ATI TEAS 7
ATI TEAS Math Practice Test
1. Simplify the following expression: (1/4) × (3/5) ÷ 1 (1/8)
- A. 8/15
- B. 27/160
- C. 2/15
- D. 27/40
Correct answer: C
Rationale: First, convert the mixed number 1 (1/8) into an improper fraction: 1 (1/8) = 9/8. Now, simplify the expression: (1/4) × (3/5) ÷ (9/8). To divide by a fraction, multiply by its reciprocal: (1/4) × (3/5) × (8/9) = 24/180 = 2/15. Thus, the simplified expression is 2/15. Choice A (8/15) is incorrect because the correct answer is 2/15. Choice B (27/160) is incorrect as it is not the result of the given expression. Choice D (27/40) is incorrect as it does not match the simplified expression obtained.
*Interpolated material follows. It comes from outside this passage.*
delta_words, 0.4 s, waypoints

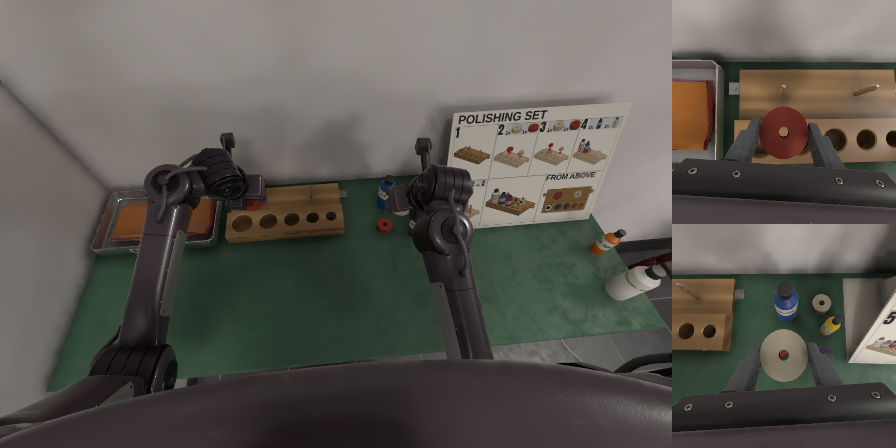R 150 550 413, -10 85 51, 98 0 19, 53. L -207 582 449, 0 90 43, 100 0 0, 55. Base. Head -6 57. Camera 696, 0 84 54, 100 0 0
2. If a train travels 60 miles per hour for 2 hours, how far does the train travel?
- A. 60 miles
- B. 100 miles
- C. 120 miles
- D. 200 miles
Correct answer: C
Rationale: To find the distance traveled by the train, we use the formula Distance = Speed x Time. Given that the train travels at 60 miles per hour for 2 hours, the calculation would be 60 miles/hour x 2 hours = 120 miles. Therefore, the correct answer is 120 miles. Choice A (60 miles) is incorrect because it only represents the speed of the train, not the total distance traveled. Choice B (100 miles) is incorrect as it does not account for the full 2 hours of travel. Choice D (200 miles) is incorrect as it overestimates the distance by multiplying the speed by the time incorrectly.
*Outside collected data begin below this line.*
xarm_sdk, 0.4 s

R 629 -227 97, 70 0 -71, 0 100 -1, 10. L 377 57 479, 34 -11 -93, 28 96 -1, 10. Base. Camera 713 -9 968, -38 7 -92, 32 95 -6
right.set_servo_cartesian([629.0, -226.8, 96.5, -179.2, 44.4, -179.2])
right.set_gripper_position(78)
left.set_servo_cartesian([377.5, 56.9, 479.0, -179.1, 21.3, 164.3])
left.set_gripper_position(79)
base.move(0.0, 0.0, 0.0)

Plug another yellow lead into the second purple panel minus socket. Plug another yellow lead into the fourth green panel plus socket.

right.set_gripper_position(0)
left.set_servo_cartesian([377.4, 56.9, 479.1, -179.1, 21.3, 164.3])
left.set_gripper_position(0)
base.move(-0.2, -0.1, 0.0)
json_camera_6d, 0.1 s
3. The cost of renting a bicycle is $3.60 per hour. Which equation shows the best relationship between the total cost (C) and the number of hours (h) rented?
- A. C = 3.60h
- B. C = h + 3.60
- C. C = 3.60h + 10.80
- D. C = 10.80h
Correct answer: A
Rationale: The best relationship is C = 3.60h because the cost increases by $3.60 for each hour of rental. This equation represents a linear relationship where the total cost (C) is directly proportional to the number of hours rented (h). Choice B (C = h + 3.60) is incorrect because it wrongly assumes a fixed additional cost of $3.60 regardless of the number of hours rented. Choice C (C = 3.60h + 10.80) is incorrect as it overestimates the initial cost. Choice D (C = 10.80h) is incorrect as it implies a constant rate of $10.80 per hour, which is not the case.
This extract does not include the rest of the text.